Auden’s poem “Funeral Blues” is better known by its first line, “Stop all the clocks, cut off the telephone,” and perhaps for good reason. As he did with many of his poems over the course of his career, Auden made several changes to the language of “Funeral Blues” as he prepared it for republication.

What is the structure of a funeral poem by Auden?
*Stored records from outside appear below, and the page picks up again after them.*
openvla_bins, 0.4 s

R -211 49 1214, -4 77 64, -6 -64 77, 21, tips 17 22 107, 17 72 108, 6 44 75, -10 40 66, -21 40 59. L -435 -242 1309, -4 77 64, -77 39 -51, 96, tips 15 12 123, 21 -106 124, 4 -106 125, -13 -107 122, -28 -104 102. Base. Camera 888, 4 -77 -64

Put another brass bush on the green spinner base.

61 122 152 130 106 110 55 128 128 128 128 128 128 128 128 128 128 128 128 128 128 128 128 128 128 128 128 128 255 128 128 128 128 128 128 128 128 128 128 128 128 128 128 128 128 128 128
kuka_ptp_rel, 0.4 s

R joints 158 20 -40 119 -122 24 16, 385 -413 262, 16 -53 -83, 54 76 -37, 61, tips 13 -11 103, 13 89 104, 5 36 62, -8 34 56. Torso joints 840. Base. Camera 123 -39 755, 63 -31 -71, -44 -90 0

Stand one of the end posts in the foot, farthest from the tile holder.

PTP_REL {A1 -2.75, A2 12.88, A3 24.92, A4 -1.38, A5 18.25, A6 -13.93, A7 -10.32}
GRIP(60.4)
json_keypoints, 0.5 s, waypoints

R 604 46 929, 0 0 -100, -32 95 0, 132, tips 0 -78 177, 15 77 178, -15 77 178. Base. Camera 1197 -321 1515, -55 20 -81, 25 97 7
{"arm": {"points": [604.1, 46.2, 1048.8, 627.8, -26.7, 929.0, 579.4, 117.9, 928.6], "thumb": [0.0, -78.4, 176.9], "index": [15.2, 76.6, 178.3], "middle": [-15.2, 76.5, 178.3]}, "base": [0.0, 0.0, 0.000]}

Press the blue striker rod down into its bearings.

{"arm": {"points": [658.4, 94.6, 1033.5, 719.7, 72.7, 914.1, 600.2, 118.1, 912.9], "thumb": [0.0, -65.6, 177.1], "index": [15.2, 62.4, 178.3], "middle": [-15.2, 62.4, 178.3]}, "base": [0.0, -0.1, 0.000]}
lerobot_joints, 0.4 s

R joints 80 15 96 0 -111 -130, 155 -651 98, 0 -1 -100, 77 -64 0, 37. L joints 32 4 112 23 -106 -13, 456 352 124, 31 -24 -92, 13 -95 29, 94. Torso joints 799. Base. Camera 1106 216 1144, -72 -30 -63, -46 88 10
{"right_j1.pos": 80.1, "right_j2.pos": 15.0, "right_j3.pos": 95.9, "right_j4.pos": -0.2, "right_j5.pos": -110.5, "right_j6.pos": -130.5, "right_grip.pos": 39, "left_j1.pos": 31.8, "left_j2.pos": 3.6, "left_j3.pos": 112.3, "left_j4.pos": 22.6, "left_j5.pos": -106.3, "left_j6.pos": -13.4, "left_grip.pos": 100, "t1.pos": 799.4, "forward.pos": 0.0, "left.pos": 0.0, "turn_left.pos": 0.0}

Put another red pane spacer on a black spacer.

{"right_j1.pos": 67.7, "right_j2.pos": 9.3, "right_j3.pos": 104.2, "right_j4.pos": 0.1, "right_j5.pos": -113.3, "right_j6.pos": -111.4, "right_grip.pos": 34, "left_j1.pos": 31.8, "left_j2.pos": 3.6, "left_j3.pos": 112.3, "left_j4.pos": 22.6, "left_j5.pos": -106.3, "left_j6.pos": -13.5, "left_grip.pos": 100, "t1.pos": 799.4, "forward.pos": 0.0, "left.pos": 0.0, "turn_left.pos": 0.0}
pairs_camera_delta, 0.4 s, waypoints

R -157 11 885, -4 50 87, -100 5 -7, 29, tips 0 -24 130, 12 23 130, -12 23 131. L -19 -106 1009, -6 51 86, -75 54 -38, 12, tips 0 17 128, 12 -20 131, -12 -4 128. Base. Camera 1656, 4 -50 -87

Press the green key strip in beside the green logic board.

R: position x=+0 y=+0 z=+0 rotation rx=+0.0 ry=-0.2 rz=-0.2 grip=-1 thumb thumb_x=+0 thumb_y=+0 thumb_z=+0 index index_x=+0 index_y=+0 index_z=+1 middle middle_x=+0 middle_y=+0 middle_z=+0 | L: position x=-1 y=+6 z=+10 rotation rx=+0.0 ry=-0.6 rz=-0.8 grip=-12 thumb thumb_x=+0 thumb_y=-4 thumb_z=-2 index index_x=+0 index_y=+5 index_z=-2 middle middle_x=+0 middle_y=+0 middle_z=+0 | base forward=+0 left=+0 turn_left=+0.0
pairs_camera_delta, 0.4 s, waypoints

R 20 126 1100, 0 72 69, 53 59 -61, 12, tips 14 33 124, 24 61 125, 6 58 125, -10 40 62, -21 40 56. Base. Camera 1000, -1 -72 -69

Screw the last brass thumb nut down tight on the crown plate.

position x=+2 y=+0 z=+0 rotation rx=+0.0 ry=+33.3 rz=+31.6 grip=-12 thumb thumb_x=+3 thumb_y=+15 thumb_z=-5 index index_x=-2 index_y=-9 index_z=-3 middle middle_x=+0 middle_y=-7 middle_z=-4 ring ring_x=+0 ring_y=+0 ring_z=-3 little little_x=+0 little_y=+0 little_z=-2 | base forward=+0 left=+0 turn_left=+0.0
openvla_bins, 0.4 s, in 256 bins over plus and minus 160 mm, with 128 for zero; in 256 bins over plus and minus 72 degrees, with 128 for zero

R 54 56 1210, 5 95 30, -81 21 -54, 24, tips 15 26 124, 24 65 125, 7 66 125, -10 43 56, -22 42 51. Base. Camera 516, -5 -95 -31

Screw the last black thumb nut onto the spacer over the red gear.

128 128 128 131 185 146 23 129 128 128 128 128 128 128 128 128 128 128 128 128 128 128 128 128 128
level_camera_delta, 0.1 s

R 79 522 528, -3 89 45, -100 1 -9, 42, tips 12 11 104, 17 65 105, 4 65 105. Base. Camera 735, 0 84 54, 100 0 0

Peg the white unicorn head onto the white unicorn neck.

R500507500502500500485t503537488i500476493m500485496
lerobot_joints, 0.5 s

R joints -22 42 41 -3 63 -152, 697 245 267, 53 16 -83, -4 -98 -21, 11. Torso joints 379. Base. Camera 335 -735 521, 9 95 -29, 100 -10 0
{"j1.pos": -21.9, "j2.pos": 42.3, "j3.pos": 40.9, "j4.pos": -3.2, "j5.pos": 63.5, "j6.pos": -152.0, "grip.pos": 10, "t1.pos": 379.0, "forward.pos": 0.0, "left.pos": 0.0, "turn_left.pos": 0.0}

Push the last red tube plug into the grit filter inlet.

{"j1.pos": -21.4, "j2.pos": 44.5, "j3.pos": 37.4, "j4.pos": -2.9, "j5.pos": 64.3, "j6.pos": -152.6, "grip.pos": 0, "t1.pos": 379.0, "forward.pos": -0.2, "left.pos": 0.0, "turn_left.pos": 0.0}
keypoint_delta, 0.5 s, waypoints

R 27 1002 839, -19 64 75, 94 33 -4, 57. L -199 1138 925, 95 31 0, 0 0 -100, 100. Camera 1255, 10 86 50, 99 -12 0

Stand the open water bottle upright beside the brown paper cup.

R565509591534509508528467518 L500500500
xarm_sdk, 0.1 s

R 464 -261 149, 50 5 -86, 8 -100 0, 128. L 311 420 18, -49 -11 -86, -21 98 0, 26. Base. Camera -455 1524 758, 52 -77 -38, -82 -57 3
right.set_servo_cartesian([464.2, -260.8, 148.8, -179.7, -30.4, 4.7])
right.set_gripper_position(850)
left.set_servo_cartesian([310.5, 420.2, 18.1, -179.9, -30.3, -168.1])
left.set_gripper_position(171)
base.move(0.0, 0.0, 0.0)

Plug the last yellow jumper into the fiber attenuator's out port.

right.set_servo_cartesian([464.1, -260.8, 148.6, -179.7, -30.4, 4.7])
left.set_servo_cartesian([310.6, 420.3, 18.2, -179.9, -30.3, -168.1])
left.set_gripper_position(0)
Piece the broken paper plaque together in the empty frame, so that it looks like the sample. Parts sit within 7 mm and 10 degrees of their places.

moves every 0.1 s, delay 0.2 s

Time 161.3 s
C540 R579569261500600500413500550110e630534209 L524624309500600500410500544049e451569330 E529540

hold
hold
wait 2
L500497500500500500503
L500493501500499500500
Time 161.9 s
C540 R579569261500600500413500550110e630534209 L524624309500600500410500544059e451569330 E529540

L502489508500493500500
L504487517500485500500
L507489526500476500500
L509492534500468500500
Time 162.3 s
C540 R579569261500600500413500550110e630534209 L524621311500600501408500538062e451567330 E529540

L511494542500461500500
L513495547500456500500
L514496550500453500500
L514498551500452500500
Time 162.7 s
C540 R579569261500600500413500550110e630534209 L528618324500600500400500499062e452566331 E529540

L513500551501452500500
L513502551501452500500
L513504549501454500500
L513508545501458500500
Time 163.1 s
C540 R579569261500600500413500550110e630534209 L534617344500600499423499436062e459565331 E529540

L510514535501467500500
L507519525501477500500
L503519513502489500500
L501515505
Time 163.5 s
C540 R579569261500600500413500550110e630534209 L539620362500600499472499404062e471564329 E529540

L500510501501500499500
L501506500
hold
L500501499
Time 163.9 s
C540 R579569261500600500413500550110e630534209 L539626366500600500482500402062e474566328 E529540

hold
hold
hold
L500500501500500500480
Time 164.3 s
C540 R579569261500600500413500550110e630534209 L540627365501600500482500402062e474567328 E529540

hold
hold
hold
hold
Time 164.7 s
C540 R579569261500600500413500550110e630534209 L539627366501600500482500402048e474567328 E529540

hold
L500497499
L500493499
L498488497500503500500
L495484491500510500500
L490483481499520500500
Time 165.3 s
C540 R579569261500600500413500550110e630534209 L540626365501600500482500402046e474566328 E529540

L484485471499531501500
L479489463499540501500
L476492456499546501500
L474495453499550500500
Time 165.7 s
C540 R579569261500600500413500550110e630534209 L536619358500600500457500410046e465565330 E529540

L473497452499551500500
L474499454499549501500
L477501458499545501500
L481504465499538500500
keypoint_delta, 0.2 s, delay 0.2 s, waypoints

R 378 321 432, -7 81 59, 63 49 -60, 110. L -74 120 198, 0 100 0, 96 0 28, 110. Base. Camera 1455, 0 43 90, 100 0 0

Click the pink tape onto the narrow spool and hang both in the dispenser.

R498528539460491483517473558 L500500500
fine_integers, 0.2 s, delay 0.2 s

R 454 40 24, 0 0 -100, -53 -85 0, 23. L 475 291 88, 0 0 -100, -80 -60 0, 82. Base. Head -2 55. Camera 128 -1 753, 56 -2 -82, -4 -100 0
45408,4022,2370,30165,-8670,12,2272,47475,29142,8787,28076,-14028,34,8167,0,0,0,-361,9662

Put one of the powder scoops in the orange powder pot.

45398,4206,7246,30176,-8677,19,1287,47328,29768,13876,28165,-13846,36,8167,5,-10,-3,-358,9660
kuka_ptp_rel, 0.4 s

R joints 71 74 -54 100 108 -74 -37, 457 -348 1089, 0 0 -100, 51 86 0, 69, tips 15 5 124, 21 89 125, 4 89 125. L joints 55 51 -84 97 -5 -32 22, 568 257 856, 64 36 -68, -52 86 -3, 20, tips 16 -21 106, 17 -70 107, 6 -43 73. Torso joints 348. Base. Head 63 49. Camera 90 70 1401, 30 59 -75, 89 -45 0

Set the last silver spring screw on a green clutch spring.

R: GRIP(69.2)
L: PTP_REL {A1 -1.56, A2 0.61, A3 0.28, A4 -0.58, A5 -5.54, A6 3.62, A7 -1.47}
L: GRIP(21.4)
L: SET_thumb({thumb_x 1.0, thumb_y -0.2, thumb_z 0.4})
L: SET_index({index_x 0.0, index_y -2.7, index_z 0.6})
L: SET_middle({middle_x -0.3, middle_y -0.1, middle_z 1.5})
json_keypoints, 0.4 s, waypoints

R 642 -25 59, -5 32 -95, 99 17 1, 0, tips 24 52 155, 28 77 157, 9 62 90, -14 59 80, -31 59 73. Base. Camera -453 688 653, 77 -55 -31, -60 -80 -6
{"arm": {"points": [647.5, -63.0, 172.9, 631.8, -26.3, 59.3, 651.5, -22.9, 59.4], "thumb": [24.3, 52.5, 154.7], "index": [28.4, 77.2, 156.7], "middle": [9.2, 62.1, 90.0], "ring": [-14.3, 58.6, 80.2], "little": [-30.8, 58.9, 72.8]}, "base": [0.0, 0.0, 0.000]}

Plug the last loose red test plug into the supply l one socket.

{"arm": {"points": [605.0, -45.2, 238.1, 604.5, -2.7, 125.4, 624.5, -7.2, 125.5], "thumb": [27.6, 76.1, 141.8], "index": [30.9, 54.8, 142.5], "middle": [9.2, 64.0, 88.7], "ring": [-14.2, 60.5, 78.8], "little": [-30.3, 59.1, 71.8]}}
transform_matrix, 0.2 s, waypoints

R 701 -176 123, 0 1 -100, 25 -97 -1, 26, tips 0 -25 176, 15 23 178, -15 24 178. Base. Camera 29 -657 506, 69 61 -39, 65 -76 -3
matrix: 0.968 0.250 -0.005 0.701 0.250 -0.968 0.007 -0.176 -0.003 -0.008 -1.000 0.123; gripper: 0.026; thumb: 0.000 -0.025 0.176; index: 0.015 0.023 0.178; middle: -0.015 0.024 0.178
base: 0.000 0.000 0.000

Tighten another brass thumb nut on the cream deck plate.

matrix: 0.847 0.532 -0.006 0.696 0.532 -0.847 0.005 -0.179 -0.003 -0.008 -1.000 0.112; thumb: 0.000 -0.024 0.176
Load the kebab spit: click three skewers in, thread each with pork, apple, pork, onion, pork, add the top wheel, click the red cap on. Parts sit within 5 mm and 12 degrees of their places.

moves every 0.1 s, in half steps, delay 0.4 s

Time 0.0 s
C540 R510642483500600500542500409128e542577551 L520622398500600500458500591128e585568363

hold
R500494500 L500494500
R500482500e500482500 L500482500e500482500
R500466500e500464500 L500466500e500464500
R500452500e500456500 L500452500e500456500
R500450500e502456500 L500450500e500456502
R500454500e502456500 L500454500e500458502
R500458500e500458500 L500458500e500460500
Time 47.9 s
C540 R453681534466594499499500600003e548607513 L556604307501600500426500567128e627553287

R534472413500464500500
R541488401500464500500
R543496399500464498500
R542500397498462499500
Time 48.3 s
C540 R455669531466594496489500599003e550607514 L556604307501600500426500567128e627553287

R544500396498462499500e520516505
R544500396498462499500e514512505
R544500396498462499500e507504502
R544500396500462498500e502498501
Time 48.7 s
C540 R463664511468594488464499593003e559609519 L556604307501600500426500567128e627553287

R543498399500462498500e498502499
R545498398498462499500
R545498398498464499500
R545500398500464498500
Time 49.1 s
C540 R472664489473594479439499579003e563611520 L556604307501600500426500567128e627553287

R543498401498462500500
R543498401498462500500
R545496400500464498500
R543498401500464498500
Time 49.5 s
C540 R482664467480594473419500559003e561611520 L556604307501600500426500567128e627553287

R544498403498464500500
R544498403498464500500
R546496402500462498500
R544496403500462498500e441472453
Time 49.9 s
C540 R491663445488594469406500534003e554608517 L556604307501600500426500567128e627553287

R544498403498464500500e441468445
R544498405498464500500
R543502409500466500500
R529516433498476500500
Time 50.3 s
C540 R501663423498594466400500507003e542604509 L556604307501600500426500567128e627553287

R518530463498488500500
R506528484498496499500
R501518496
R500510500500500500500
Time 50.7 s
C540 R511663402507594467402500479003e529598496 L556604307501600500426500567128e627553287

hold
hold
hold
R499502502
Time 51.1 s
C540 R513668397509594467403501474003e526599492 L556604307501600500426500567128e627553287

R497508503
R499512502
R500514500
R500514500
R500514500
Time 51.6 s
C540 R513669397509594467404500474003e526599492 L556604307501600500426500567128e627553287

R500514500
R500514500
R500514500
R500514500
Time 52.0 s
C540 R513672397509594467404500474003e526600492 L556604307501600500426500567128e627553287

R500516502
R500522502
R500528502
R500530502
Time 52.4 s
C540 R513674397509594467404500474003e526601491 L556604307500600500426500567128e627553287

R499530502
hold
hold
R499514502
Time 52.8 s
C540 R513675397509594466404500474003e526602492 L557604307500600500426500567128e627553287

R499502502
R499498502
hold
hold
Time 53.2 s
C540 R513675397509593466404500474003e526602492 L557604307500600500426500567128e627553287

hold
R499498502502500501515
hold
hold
Auden structured the poem in four, four-line stanzas known as quatrains. These quatrains follow an AABB rhyming pattern, changing end sounds as the poet saw fit. It is an atypically somber poem and is, therefore, a popular reading at funerals. Most of the poem is delivered through an omniscient, anonymous narrator.

What are some famous poems by W H Auden?

Funeral Blues by W H Auden – Famous poems, famous poets. – All Poetry Bring out the coffin, let the mourners come. Scribbling on the sky the message ‘He is Dead’. Let the traffic policemen wear black cotton gloves. I thought that love would last forever: I was wrong. For nothing now can ever come to any good. 68 Enjoyed it Keep going!

What is the tone of the poem Funeral Blues?

The title “Funeral Blues” sets the somber tone that Auden reinforces in the first stanza, where the speaker prepares for a funeral. The speaker uses an imperative voice throughout the poem. John G. Blair in The Poetic Art of W. H. Auden noted that “Auden frequently chooses the imperative to attract attention.”